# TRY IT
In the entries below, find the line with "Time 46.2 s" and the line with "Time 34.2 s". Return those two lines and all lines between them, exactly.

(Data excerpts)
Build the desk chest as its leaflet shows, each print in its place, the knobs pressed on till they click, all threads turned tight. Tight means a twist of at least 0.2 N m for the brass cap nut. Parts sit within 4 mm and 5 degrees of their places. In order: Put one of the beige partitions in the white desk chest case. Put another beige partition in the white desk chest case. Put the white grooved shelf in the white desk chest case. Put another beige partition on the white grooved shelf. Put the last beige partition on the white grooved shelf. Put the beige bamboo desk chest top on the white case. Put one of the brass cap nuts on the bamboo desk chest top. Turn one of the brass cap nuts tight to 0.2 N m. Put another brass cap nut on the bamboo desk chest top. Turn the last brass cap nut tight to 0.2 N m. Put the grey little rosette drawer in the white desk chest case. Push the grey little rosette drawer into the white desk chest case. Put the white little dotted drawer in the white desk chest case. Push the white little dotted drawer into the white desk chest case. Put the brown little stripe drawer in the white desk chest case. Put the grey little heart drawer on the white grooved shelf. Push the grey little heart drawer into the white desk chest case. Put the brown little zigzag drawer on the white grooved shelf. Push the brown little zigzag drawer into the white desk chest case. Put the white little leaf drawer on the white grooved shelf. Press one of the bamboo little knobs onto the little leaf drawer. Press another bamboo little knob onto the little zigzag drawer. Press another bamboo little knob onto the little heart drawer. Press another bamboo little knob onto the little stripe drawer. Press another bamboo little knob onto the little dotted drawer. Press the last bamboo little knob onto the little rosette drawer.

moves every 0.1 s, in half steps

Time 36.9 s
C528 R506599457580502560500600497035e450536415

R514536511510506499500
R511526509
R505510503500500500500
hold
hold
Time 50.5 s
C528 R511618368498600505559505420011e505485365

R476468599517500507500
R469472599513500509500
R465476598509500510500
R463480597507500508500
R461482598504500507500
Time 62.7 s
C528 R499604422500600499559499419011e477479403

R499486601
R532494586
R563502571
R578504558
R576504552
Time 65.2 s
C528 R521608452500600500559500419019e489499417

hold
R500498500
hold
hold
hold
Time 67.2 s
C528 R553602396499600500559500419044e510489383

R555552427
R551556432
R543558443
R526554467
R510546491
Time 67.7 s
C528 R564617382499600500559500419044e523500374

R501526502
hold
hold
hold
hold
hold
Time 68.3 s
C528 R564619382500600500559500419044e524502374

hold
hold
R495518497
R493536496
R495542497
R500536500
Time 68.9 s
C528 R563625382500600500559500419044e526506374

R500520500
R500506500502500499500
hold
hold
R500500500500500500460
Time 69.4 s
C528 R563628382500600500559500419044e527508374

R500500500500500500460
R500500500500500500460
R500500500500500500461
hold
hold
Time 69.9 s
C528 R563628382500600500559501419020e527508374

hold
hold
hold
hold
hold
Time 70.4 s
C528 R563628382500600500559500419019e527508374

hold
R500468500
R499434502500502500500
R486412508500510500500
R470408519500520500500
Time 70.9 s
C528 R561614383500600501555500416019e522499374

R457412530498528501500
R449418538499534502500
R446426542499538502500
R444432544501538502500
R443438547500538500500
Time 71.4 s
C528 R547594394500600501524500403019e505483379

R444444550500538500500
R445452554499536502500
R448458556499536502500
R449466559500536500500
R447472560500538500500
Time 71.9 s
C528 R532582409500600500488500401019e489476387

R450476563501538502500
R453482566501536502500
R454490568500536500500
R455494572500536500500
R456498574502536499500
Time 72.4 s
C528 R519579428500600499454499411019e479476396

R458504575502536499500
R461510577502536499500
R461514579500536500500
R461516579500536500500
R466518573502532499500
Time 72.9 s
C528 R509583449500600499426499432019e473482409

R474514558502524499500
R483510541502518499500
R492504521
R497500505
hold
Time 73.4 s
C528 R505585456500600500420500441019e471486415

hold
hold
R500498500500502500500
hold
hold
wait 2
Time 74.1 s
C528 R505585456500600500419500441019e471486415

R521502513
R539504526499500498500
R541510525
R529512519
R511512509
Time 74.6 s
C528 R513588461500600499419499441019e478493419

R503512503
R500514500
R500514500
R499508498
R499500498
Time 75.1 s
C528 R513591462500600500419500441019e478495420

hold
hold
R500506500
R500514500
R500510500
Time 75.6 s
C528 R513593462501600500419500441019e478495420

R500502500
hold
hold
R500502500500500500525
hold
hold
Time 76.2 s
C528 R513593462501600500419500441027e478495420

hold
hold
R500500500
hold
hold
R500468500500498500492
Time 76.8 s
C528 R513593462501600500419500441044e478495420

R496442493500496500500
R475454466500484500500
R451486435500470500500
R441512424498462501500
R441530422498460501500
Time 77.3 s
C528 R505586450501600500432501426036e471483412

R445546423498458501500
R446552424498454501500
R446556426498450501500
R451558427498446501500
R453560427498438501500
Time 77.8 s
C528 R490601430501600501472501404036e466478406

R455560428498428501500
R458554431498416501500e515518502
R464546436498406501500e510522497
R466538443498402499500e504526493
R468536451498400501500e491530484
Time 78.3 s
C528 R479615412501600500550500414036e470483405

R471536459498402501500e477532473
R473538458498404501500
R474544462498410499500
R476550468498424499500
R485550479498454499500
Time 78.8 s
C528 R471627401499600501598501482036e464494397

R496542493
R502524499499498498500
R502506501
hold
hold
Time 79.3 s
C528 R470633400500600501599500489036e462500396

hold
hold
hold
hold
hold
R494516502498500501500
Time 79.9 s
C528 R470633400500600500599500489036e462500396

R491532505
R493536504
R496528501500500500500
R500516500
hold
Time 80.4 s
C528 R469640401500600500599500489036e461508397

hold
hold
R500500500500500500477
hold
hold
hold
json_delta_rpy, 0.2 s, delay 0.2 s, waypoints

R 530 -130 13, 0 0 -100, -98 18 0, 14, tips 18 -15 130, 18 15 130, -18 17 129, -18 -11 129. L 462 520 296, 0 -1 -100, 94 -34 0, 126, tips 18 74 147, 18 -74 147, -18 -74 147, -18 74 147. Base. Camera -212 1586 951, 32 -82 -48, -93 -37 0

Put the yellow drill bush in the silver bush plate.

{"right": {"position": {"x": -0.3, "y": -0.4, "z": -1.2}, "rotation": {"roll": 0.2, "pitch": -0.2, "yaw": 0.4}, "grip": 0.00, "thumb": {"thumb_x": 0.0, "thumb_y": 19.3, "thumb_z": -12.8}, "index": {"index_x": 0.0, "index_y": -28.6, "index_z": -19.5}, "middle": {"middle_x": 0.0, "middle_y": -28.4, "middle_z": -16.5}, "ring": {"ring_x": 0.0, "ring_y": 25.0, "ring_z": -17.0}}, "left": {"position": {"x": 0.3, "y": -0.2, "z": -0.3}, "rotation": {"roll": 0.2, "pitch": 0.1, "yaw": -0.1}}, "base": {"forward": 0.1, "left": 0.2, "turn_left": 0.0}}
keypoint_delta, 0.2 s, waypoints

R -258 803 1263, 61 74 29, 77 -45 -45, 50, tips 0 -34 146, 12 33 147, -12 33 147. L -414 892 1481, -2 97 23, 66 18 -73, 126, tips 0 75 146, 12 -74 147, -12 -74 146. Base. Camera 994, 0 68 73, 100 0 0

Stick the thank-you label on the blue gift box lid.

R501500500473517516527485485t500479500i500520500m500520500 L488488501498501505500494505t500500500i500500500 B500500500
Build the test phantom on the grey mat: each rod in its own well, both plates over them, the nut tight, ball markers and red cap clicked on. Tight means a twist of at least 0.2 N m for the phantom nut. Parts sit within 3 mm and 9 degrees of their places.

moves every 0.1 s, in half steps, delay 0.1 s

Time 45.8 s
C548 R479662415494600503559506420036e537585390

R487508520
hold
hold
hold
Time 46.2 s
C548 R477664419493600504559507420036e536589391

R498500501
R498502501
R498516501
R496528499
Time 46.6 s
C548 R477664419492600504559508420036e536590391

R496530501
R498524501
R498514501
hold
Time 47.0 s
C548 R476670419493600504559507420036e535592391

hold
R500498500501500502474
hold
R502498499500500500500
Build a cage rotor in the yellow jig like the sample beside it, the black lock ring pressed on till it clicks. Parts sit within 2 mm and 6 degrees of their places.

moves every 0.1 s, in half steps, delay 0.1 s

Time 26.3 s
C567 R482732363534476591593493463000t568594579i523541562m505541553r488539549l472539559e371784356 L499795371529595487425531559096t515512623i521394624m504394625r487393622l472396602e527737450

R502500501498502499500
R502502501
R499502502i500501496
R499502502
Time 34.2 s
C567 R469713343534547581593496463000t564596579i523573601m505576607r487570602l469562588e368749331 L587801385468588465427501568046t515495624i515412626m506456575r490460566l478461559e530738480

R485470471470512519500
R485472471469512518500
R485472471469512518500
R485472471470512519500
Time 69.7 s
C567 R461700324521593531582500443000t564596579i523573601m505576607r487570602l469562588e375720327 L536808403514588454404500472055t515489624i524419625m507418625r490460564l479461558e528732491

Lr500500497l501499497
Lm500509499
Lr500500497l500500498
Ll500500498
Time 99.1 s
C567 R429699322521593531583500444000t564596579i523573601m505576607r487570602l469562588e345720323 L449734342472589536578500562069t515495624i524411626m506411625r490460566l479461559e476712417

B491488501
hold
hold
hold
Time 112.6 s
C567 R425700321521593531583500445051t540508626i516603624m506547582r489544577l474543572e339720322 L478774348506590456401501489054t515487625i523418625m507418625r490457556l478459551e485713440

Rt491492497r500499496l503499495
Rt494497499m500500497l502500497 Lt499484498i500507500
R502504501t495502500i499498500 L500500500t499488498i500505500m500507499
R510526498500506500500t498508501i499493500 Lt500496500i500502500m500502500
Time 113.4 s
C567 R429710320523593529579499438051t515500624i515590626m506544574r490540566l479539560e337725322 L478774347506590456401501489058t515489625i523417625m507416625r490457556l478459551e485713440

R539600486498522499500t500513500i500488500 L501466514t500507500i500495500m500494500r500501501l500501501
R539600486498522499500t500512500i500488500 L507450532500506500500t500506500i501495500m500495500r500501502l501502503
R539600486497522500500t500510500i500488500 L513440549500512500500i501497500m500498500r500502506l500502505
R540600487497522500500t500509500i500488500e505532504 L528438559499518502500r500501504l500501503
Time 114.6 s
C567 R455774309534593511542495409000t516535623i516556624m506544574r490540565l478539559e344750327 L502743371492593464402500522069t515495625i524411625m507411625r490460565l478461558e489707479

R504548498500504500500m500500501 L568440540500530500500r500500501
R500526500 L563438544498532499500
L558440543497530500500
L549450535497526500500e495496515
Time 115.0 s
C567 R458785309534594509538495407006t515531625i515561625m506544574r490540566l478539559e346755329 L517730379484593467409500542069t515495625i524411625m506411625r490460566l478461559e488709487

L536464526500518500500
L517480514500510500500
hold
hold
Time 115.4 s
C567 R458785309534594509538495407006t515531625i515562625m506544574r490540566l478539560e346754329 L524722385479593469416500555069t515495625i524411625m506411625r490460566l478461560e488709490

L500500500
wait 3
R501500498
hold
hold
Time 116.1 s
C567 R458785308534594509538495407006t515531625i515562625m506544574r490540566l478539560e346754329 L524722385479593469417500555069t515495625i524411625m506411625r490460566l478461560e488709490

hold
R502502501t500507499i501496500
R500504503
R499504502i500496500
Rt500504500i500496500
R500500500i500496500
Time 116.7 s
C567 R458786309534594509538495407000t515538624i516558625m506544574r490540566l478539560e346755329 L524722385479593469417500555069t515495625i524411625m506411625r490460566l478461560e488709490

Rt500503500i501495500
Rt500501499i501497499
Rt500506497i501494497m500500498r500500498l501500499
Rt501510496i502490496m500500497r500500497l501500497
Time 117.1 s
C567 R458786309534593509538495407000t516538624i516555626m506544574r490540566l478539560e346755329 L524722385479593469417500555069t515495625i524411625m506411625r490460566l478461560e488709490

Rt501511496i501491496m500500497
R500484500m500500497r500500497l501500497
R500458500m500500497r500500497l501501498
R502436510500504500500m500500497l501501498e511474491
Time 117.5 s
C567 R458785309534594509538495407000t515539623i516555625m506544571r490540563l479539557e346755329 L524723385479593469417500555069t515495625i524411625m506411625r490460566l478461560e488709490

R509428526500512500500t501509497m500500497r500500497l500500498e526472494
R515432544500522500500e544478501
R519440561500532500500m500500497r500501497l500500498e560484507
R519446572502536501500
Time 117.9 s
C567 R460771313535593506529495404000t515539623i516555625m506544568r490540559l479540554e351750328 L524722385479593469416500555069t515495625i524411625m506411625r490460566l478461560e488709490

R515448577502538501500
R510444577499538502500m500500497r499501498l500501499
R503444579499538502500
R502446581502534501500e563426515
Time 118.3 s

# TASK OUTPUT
Time 46.2 s
C548 R477664419493600504559507420036e536589391

R498500501
R498502501
R498516501
R496528499
Time 46.6 s
C548 R477664419492600504559508420036e536590391

R496530501
R498524501
R498514501
hold
Time 47.0 s
C548 R476670419493600504559507420036e535592391

hold
R500498500501500502474
hold
R502498499500500500500
Build a cage rotor in the yellow jig like the sample beside it, the black lock ring pressed on till it clicks. Parts sit within 2 mm and 6 degrees of their places.

moves every 0.1 s, in half steps, delay 0.1 s

Time 26.3 s
C567 R482732363534476591593493463000t568594579i523541562m505541553r488539549l472539559e371784356 L499795371529595487425531559096t515512623i521394624m504394625r487393622l472396602e527737450

R502500501498502499500
R502502501
R499502502i500501496
R499502502
Time 34.2 s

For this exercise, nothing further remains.